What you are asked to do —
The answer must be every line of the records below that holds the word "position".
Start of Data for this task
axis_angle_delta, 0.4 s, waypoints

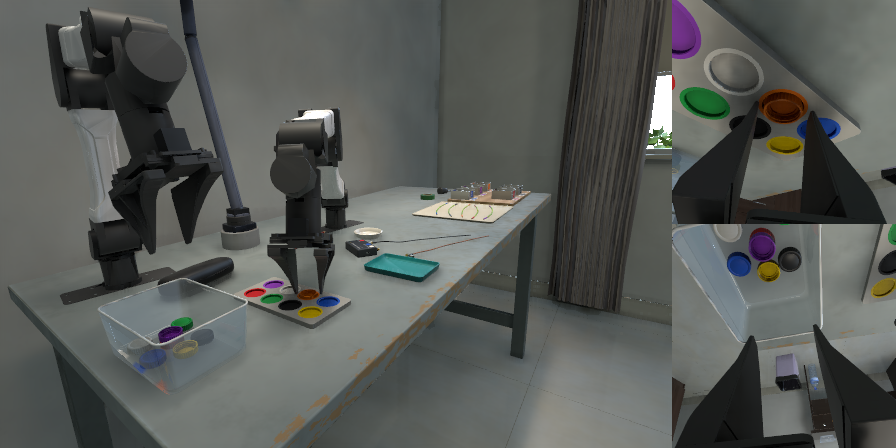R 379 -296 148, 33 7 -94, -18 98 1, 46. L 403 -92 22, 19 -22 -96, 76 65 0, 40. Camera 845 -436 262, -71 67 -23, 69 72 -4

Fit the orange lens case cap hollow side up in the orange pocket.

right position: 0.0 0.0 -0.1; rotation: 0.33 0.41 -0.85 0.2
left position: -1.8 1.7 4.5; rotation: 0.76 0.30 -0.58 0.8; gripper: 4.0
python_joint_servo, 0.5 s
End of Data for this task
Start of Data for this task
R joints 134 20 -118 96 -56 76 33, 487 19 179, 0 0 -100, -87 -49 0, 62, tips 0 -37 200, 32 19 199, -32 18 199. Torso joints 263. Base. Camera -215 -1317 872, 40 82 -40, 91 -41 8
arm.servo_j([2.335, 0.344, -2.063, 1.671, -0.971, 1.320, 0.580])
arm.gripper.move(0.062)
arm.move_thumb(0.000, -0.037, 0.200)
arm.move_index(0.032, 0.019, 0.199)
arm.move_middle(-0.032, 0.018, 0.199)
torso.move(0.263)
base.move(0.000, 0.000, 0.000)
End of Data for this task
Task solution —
right position: 0.0 0.0 -0.1; rotation: 0.33 0.41 -0.85 0.2
left position: -1.8 1.7 4.5; rotation: 0.76 0.30 -0.58 0.8; gripper: 4.0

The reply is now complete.